Here's the deal: Anchors were broken in that they weren't really compliant. The various hacks with escaping in links, and double-anchoring were really just hacks to work around this. The details of how anchor ids should be constructed are in a comment in in Haddock.Utils:
-------------------------------------------------------------------------------
-- * Anchor and URL utilities
--
-- NB: Anchor IDs, used as the destination of a link within a document must
-- conform to XML's NAME production. That, taken with XHTML and HTML 4.01's
-- various needs and compatibility constraints, means these IDs have to match:
-- [A-Za-z][A-Za-z0-9:_.-]*
-- Such IDs do not need to be escaped in any way when used as the fragment part
-- of a URL. Indeed, %-escaping them can lead to compatibility issues as it
-- isn't clear if such fragment identifiers should, or should not be unescaped
-- before being matched with IDs in the target document.
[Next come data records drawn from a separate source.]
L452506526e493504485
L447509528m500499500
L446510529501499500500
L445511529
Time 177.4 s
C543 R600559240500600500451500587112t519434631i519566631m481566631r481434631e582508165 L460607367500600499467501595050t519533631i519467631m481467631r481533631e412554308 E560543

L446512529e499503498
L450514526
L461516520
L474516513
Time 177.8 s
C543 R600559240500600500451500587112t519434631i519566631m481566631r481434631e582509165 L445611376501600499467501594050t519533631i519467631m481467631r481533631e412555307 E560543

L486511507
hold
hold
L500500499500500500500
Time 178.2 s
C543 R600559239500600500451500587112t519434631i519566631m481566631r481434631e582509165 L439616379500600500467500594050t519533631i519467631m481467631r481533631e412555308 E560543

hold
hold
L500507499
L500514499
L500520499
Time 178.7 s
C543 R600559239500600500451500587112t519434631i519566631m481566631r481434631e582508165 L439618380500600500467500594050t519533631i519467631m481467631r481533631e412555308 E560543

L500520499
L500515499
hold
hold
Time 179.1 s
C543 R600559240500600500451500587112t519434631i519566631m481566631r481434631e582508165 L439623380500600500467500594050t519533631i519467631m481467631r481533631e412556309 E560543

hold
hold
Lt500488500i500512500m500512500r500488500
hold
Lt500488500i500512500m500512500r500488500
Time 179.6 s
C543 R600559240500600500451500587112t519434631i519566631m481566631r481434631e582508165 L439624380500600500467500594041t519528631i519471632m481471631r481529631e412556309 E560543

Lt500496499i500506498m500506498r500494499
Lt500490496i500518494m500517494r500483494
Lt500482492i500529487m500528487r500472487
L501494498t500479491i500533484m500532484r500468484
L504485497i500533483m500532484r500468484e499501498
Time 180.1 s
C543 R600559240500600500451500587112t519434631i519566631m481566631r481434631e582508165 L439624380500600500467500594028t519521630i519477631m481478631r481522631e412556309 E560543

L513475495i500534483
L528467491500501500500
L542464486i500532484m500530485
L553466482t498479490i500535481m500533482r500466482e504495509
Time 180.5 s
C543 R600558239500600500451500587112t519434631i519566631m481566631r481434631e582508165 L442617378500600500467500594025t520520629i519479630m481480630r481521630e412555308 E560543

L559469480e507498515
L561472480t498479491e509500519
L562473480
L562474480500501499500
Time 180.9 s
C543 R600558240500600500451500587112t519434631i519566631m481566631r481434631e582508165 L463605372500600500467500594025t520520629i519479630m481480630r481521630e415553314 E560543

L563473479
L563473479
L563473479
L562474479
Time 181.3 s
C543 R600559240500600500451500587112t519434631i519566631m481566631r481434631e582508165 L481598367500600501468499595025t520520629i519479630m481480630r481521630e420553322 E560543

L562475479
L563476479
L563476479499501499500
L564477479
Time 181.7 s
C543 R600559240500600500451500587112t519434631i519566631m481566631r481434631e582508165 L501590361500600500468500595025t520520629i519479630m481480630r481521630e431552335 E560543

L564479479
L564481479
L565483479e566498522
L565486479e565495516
-------------------------------------------------------------------------------
We can compare how the old code treats anchors with the new by looking at three representative functions from Data.Map: !, insertWith, and insertWith':
-- old links have hrefs ending in the fragment --
v%3A%21
v%3AinsertWith
v%3AinsertWith%27
-- old anchor points have two nested(!) A elements with these names --
v%3A%21 v:!
v%3AinsertWith v:insertWith
v%3AinsertWith%27 v:insertWith'
-- new links and anchor points use these --
v:-33-
v:insertWith
v:insertWith-39-
Thanks to the ambiguity in the specs over the years about % escaping and fragments, most browsers are eager to try anything to get a link to work. For most identifiers, this works in our favor, and old style links will find new style anchors; and new style links will find old style anchors, since they had two, one in new(ish) form. For identifiers with non-ASCII alphanumerics, all bets are off, since the new escaping mechanism is necessarily different.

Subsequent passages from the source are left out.